O ministro não estava preocupado com isso pois os EUA acabavam de pedir reforço de facilidades nos Açores e mesmo a concessão de apoios na Madeira e no Continente para orientação de foguetões, para se acrescer a eficácia contra alvos vitais soviéticos. O Governo Português não desejava envolver-se em mais compromissos que viriam agravar o risco no caso de uma eventual confrontação nuclear, mas manteria as conversas, em base amigável, para explorar o interesse americano. Não era assim crível que a reacção dos EUA pudesse ser violenta perante a nossa aproximação com Peking pois não desejariam um rompimento que pudesse pôr em causa aqueles ambicionados apoios estratégicos.

José Manuel Fragoso estava tão entusiasmado como Franco Nogueira na concretização do plano que tinham decidido confiar-me, mas mantinha dúvidas quanto à realização por recear o impacto das já desencadeadas pressões americanas. Acrescia que, internamente, a extrema-direita se movimentaria contra tal abertura acusando-se, mesmo, o ministro de ser influenciado por "razões conjugais". Efectivamente a mulher de Franco Nogueira (a Verinha) era chinesa e filha de um diplomata que depois da revolução havia sido condenado à morte e tivera pena reduzida para 12 anos de prisão, sendo indultado depois de haver cumprido 5. Vivia em Xangai como professor de línguas. Só por calúnia ou manobra política, se podiam envolver os problemas familiares neste grave assunto.

Ao corrente do planeado estava o prof. Adriano Moreira, que já defendera atitude semelhante (em 1961) quando da invasão de Goa pela União Indiana. Entendia não se dever abandonar esta última oportunidade mas duvidava que houvesse decisão para o fazer.

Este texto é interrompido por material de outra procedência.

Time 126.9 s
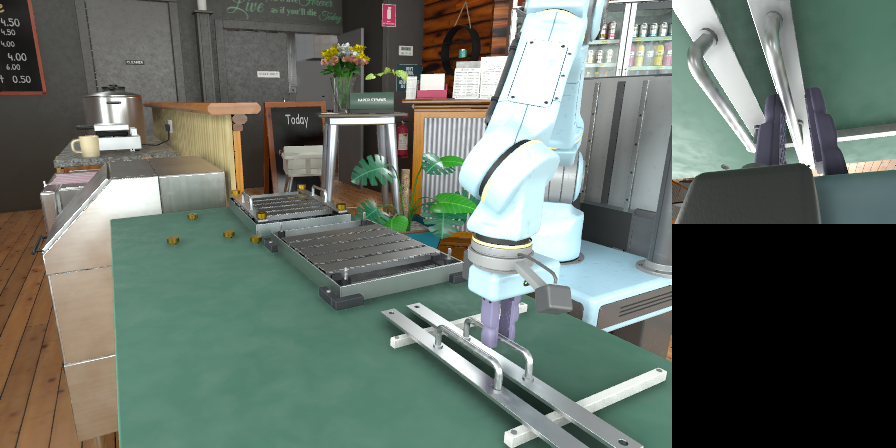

Escudo de Armas da Índia Portuguesa



Enquanto passavam os dias e Franco Nogueira não me transmitia instruções concretas, as minhas apreensões iam-se agravando. Tinha conversado com o Ministro da Defesa Nacional (Gen. Gomes de Araújo) e com o Ministro das Finanças (Prof. Pinto Barbosa) que eram muito da minha intimidade. Havia-os encontrado apreensivos sobre a possibilidade de se manter o esforço de guerra no Ultramar sem a decidida ajuda, indirecta, americana.

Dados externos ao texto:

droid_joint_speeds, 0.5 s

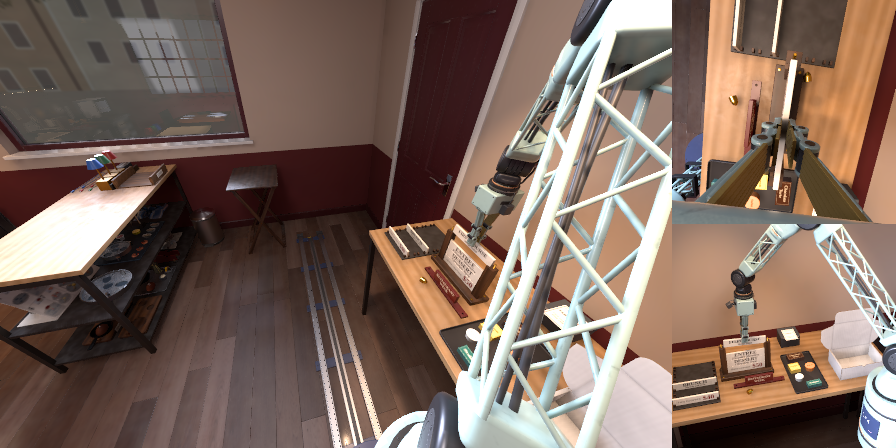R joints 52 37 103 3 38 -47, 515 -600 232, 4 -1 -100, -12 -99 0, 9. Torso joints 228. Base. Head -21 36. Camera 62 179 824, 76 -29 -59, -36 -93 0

Chegámos, assim, ao dia 20 de Fevereiro (levava eu duas semanas em Lisboa) sem que o Ministro dos Estrangeiros obtivesse uma decisão do Doutor Salazar apesar de com ele haver trabalhado em duas oportunidades.

Para mim isso não era bom sinal, com certeza. O José Manuel Fragoso pensava da mesma forma e estava desalentado.

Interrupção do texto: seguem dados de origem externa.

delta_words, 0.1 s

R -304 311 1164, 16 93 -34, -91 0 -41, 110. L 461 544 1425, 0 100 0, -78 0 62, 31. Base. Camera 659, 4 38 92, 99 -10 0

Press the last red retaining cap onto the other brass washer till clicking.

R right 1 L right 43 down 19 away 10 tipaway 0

Com a concordância de Franco Nogueira decidi-me a telefonar directamente ao Presidente do Conselho que, sem demora, me marcou uma entrevista. Tratados outros assuntos (com dominância para o caso do Malawi) apresentei-lhe frontalmente o problema que me tinha feito vir até Lisboa.

Foi evasivo, não argumentou com clareza habitual e ficámos em que eu regressaria a Moçambique para onde me comunicaria, logo que possível, as decisões que viesse a tomar. Recomendou-me que, quando tivesse tempo, continuasse a estudar os problemas chineses pelos quais tanta predilecção evidenciava.

Assegurou-me, de bom humor, que eu seria o primeiro embaixador em Peking se um dia houvesse relações diplomáticas.

Franco Nogueira e José Manuel Fragoso ficaram desolados. Muito congeminámos sobre as razões que teriam levado o Presidente Salazar, contra os seus hábitos, a recuar sobre uma decisão tomada. Repetidas vezes o voltámos a fazer depois e nunca topámos com uma explicação completa.

Para mim, fora de dúvida, a pressão americana deveria ter sido tremenda. Só nunca saberei a que argumentos e meios recorreram (ob. cit., pp. 69-53 e 61-66).